Their message was a challenging one on the precipice of Lent because at they offered up a message that black women must refuse being transformed into sacrificial lambs for the good of everyone but ourselves.

These women refused to uncritically embrace the notion of sacrifice. Instead they forced us to ask what would happen if we imagine that God and our communities are deeply, unalterably invested in the existence, survival, and thriving of black women. Would a God, a church, a home, or a community that was committed to our survival, our joy, and our redemption be so willing to use and abuse our bodies, our talents, our hearts, and our gifts while offering so little in return?

These sister scholars laid hands on the discomfort I’d felt earlier in the day and lay it bare before the entire gathering. The created new insights by drawing on the work of white feminist scholars, black male liberation theologians, and even traditional church doctrine to craft new meaning from the Christian imperative for Lenten sacrifice.

Dr. Delgado asked us to reconsider the communion assertion: “This is my body which is broken for you.” What if we read that idea in light of contemporary women’s experiences of forced sexual slavery, intimate violence, and soaring HIV infection? It seems that the bodies of poor and black women are indeed broken by and for others.

Dr. Bostic then offered a stunning counterpoint by invoking Toni Morrison’s powerful, woman preacher from Beloved: Baby Suggs Holy. Morrison, through Baby Suggs Holy, calls black men and women to love their flesh and to resist allowing it to be broken. This woman preacher, standing in space she clears for her prophetic witness, encourages black men and women to love their embodied selves. “Here in this here place, we flesh; Flesh that weeps, laughs; Flesh that dances on bare feet in grass. Love it. Love it hard. Yonder they do not love your flesh. They despise it.” The holy act is cherishing and nurturing the self, not denying it, not limiting it, not covering it in sackcloth and ashes.

Yes, I agree with your assessment that as a nation of privilege we are called to sacrifice our consumption and privilege to end oppression and inequality. But as black women we must be careful to complicate and challenge the idea of sacrifice. We have too often internalized this Christian call for self-sacrifice so fully that it became self-denigration. We nail ourselves to a cross just to serve and please others. And others allow us to do it. They smile on our sacrifice, claim that our suffering is redemptive, and enjoy the ways we relieve them of discomfort. They act out their patriarchy and racism all over our lives and we too often accept it as though it is the cross we are supposed to bear in order to prove ourselves worthy of divine love.

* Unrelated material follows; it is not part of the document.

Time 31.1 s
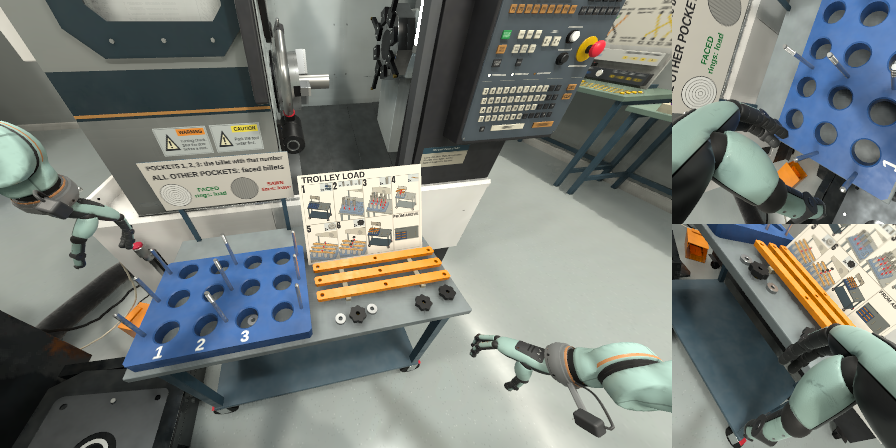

From the audience the Rev. Dr. Joanne Terrell reminded us of her work which constructs a new theology of joy and fun. She admonished us that we act as though loving our lives is a sin. We behave as though pleasure and happiness are ungodly. Dr. Terrell sounded like Baby Suggs Holy to me, telling us to dance our way into the arms of a God who loves our audacious, happy, fabulous, whole selves and does not need us to crawl to divinity half-starved and over burdened.